И стыдно, и горько, и пакостно от всего этого на душе до невозможности. И поэтому вдвойне горше и обиднее, когда, в яростном кольце этого носорожьего фронта, оттуда, со стороны тех, кому привык верить и на кого надеяться, вместо слов поддержки только и слышишь: не то, не так, не туда! Неужели и впрямь оттуда, из-за стены глушений и пограничных рогаток, виднее, что здесь „то", „так" и „туда"? Не естественнее ли было бы для нас с вами продолжать общаться, как бывало, на взаимном доверии и понимании с полуслова, с полувзгляда, с полунамека, а то и просто на расстоянии? Вы - там, мы - здесь. Ведь каждый из нас остался тем же, чем был на родине, со своими взлетами (если таковые были!) и падениями (если таковые имелись!), со всеми достоинствами и недостатками, только сделались намного печальнее и старше. Неправое дело, по недомыслию или злонамеренности, может совершить один, даже хорошо знакомый вам человек, в том числе и я, но рядом со мною стоят люди, которых, хочу надеяться, вы, как и прежде, любите: Иосиф Бродский, Володя Буковский, Толя Гладилин, Наташа Горбаневская, Эмма Коржавин, Эрик Неизвестный, Вика Некрасов, каждый со своим кругом связей и привязанностей. До последнего дня сопутствовал всем нам и чистейшей души Саша Галич. Согласитесь, столько самых разнообразных людей не могут, сговорившись, делать одно неправое дело.
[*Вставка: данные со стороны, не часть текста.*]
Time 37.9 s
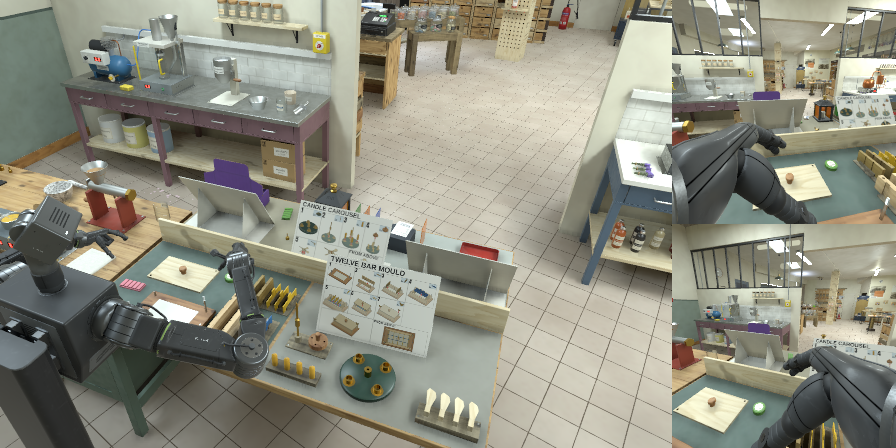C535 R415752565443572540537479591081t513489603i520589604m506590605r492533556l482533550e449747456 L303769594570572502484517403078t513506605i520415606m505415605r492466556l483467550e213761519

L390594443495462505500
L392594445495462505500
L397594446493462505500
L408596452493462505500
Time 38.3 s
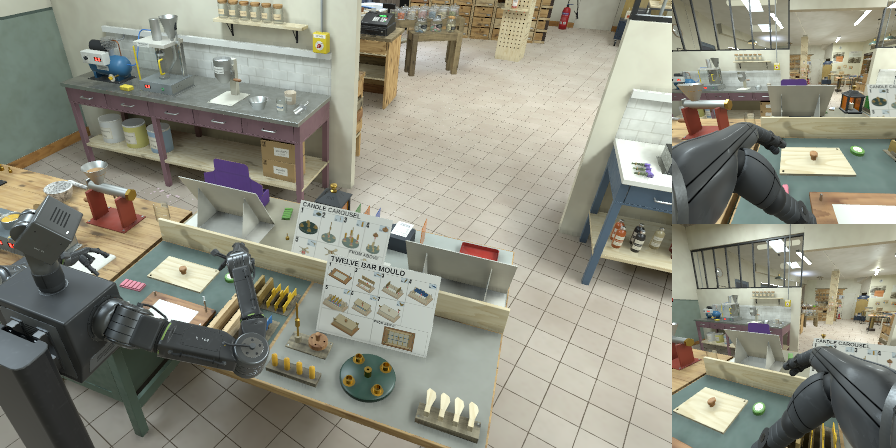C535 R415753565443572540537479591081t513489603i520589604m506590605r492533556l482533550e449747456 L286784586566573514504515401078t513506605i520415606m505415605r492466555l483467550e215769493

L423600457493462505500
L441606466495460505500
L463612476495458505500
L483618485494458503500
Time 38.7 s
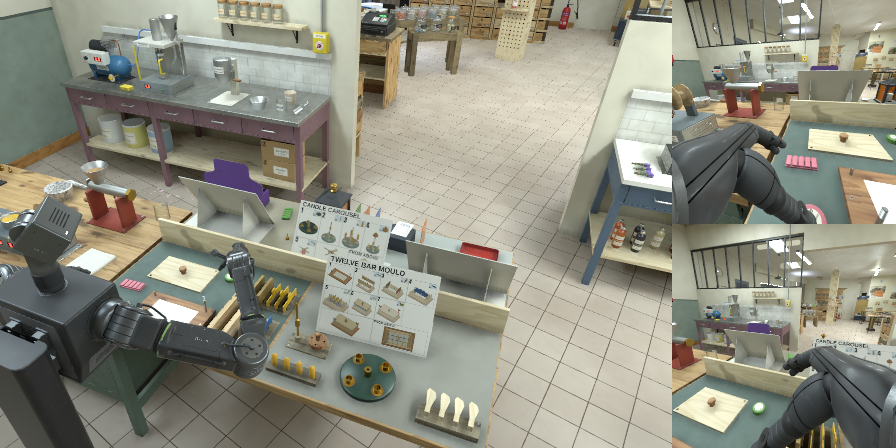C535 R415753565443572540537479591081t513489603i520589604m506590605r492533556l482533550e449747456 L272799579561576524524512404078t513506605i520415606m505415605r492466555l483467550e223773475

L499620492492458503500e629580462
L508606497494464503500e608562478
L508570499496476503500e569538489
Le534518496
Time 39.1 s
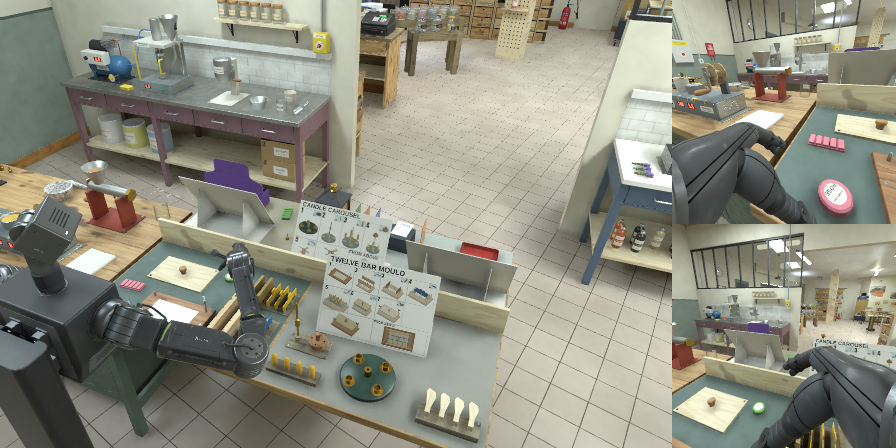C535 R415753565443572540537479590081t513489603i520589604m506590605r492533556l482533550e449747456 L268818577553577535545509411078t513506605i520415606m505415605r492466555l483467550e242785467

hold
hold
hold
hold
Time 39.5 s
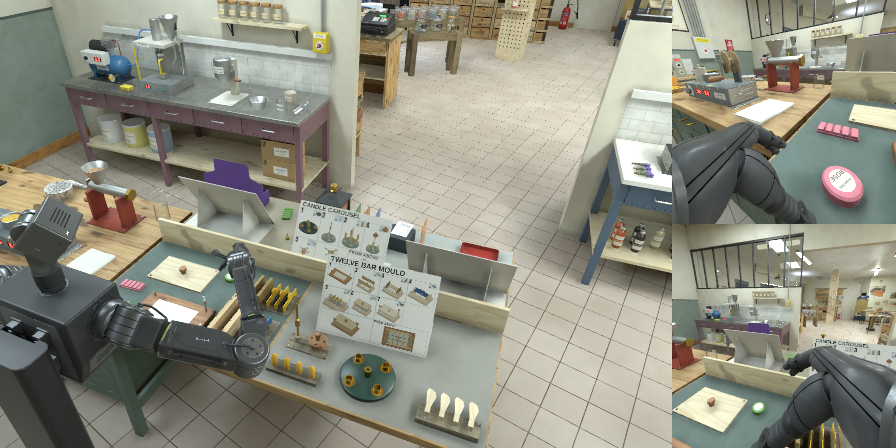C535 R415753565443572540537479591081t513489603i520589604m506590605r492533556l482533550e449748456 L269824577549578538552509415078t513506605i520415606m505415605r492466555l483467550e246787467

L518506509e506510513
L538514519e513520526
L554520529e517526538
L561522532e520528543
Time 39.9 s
Да, могут быть ошибки, срывы, невнятности, но в целом наше дело делается во имя тех же идеалов, какие объединяли нас с вами на родине. Ради этого мы живем, думаем, стараемся, в меру своих сил и разумения, работать, отбиваясь на четыре фронта от беспощадного носорожьего натиска. Насколько бы легче нам было в этом отчаянном единоборстве, если бы мы ощущали спиною вашу поддержку, хотя бы молчаливую. Окружение, за кольцом которого нет „своих", смертельно и для нас, и для вас. Если же вы есть, остались, ждете, то я уверен, мы в конце концов прорвемся друг к другу".
6
Рог к рогу. Ноздря к ноздре. Слюна с пеной - веером. Ломятся, каре на каре, смыкаясь в кольцо. И пятачок свободной от их топота земли, где стоит одинокий человек в свитере, который чудится мне белой тогой с малиновым подбоем, становится все крохотнее и теснее. Они обтекают его со всех сторон, кося кровавым глазом на обреченного чудака, не желающего им уступить. Вот вам наша рука, Эжен, мы вместе падем под их копытами, но все-таки не уступим. Мы хотим погибнуть людьми. Идущие на смерть приветствуют тебя!